Sinceramente, no lo entiendo. Yo no soy futbolero y alemanes e ingleses, con todos mis respetos, me tienen sin cuidado. Si mañana se celebrara un importante partido entre ambas selecciones, ¿qué sentido tendría que yo, manifiestamente ajeno al acontecimiento, me lanzara a la calle como un poseso, quemando en la vía pública la «jack union» e insultando a gritos a la familía real inglesa? Uno sólo: que había perdido el juicio. Pues si estas damas y estos caballeros son ateos, allá ellos con su conciencia.

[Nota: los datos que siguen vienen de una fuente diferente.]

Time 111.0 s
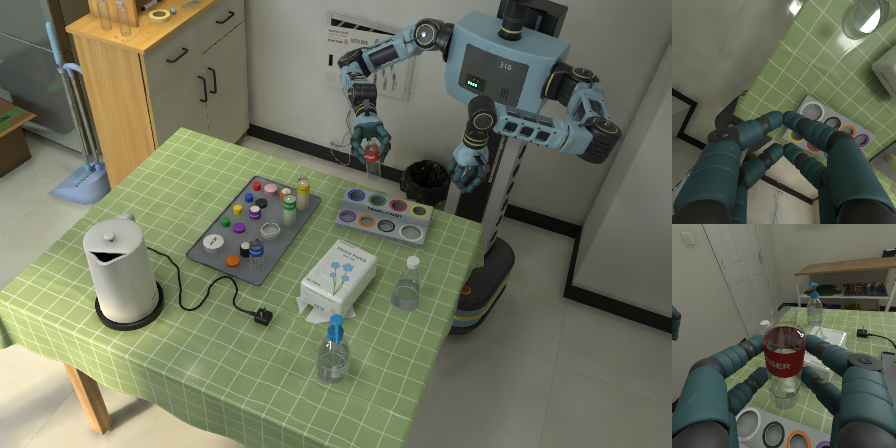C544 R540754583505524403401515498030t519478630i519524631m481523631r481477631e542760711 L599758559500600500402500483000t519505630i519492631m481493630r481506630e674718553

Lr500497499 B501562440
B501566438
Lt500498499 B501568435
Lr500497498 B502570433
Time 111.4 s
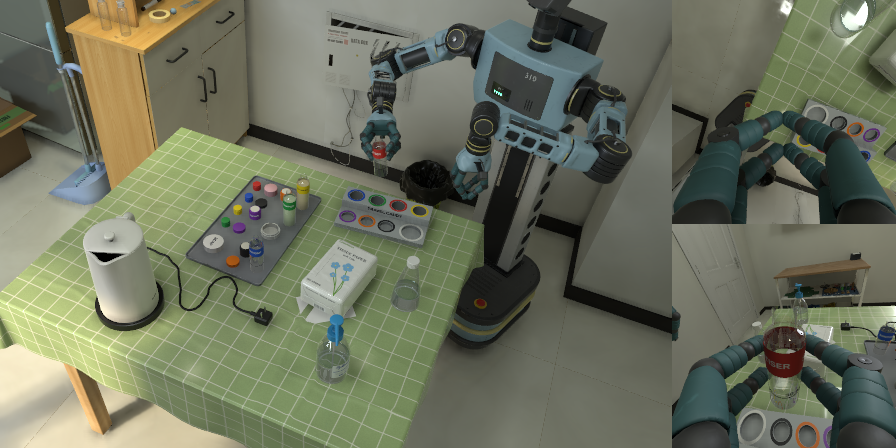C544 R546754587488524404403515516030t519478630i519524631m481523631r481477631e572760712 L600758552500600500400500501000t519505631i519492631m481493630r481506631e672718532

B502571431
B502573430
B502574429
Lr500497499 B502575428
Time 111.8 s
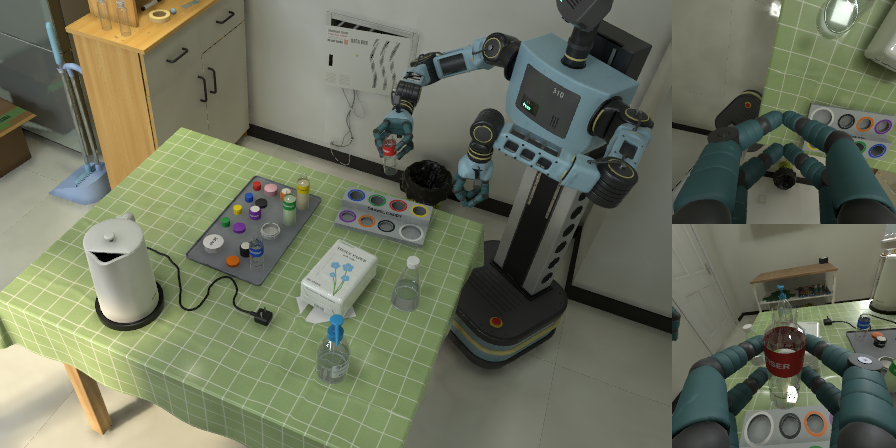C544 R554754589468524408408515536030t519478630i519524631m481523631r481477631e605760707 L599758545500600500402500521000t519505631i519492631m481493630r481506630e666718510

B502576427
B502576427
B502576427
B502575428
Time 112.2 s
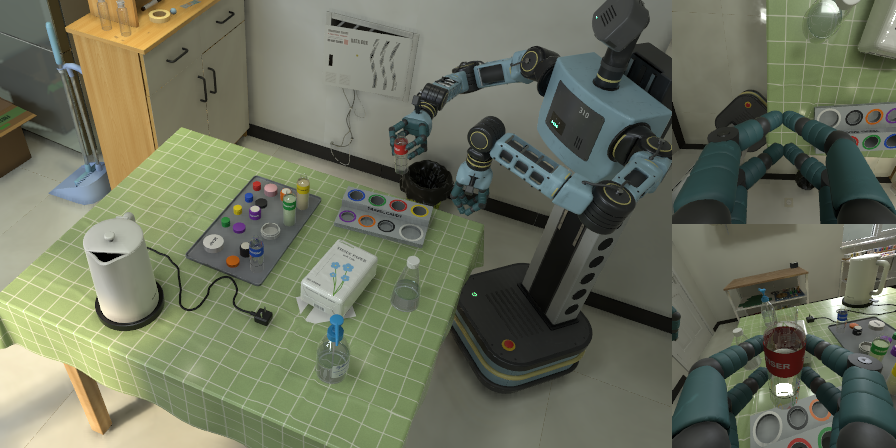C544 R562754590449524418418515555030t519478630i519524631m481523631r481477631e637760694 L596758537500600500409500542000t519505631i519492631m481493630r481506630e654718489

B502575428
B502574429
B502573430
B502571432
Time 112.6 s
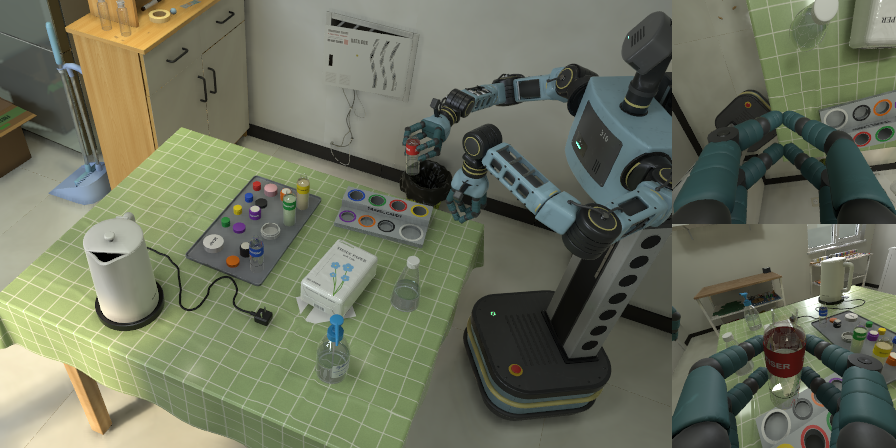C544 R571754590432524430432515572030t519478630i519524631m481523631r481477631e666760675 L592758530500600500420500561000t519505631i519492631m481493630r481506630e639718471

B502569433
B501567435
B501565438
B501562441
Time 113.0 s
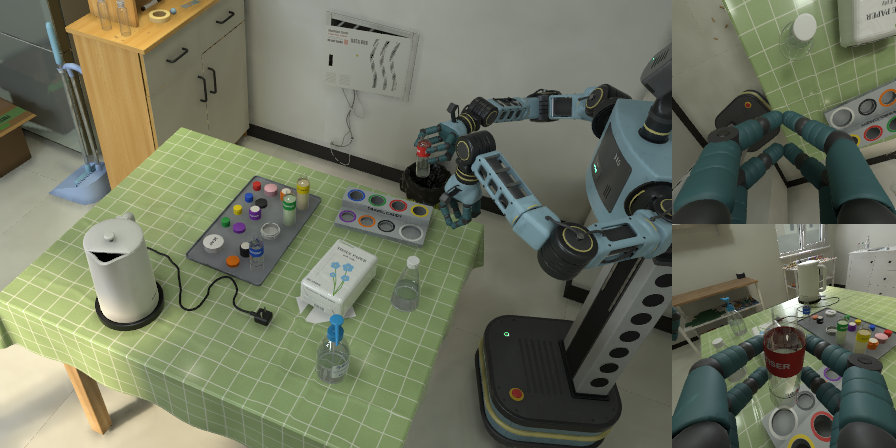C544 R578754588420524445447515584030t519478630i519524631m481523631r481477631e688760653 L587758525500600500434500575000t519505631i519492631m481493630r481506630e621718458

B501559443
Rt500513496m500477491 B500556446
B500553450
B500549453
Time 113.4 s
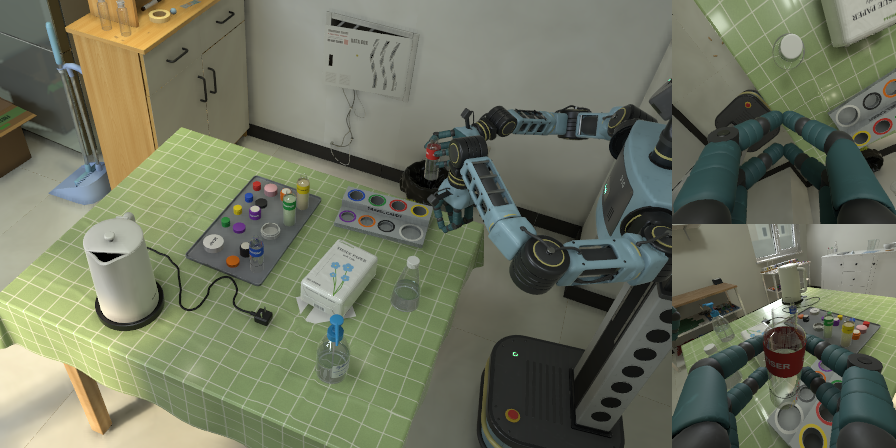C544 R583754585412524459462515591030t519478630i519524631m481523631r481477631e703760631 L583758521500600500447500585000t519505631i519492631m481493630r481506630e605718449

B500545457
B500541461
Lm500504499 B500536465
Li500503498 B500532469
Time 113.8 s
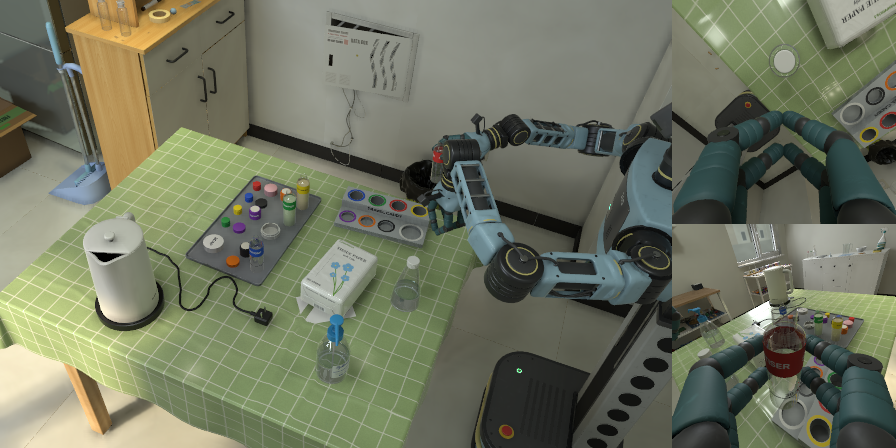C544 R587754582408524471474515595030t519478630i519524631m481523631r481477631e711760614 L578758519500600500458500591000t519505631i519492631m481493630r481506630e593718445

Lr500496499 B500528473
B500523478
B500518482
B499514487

Pero que respeten las creencias de los demás. ¿No se dicen paladines de la libertad? Sólo de la suya, parece ser. Mas cada palo ha de aguantar su vela y no tenemos más remedio que reconocer que, ante esta amarga situación, la actitud de los católicos deja mucho que desear. Su reacción, ha sido escasa, tardía y limitada a actos de desagravio por las ofensas inferidas a Dios. Obviamente, muy bien está, es lo principal; pero no basta. Hay que manifestar nuestra enérgica repulsa hacia estos actos de agresión gratuita y hacia la pasividad, cuando no connivencia, de las autoridades, obligadas, como en otros casos bien saben hacer, a defender los derechos de otros ciudadanos, sean mayoría o inapreciable minoría.

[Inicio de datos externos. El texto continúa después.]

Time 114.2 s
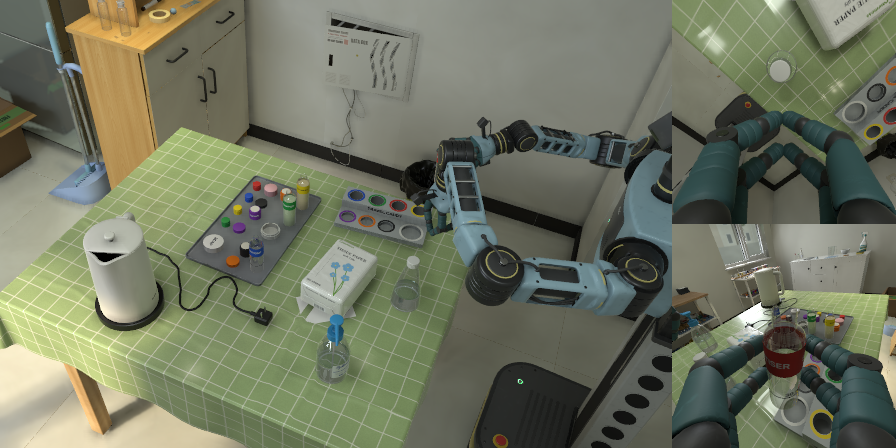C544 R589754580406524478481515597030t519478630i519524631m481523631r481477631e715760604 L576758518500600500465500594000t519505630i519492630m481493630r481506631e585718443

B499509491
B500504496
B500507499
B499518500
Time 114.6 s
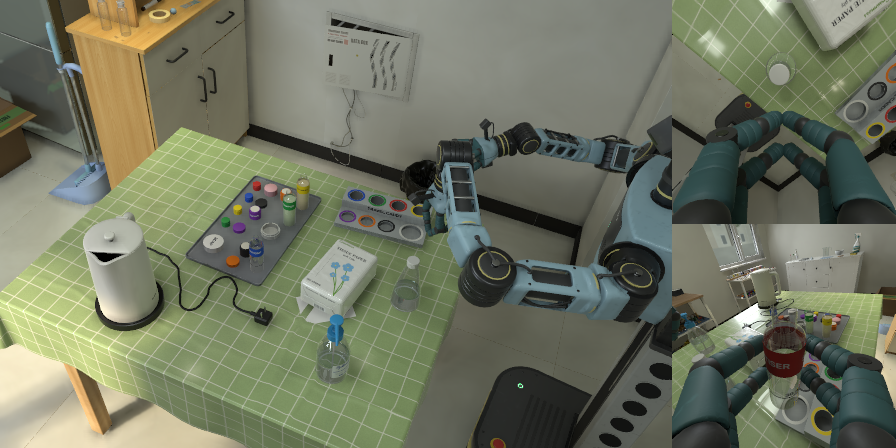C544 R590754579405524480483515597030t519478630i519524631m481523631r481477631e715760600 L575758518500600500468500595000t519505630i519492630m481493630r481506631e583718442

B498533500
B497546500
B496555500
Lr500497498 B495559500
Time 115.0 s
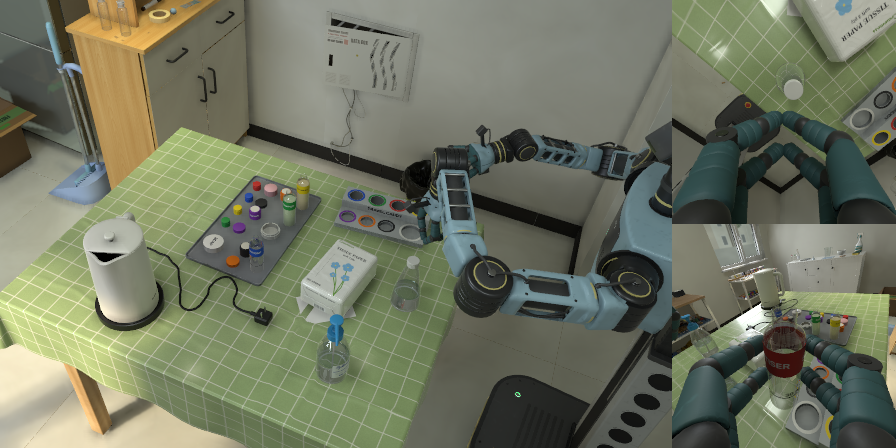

En esto, los enemigos de la religión han demostrado, una vez más, la superioridad de su eficacia. Mientras fueron dispersas y minoritarias fuerzas políticas, siempre supieron agruparse en sonoras y casi diarias manifestaciones callejeras con motivos variados, que la ciudadanía, pacientemente, soportaba ignorando, incluso, a qué venían. Llegados al poder y repartidos los cargos, obviamente ya de nada tienen que protestar. ¿Cuántas manifestaciones de católicos «indignados» se han producido en protesta por las vejaciones que aquí mencionamos?
Yo entiendo e incluso reconozco, lo cual está un puntín por encima de sólo entender, que tras años de postergamiento, estas damas y caballeros sientan un humano deseo de revancha, que, con más arrogancia que inteligencia, en ocasiones llegan a confesar expresamente. Pero no pueden ignorar que ahora, en los cargos que ostentan, se deben a todos los ciudadanos. Utilizar esos cargos como armas arrojadizas para saldar antiguos agravios, sólo es propio de esas peleas de tribus que se prolongan indefinidamente aunque ya ni se recuerden los orígenes.
Y para eso hay que respetar a los demás y tener elegancia, virtud que, como ellos entienden mejor que muchos, va más allá de llevar o no corbata en los actos públicos.»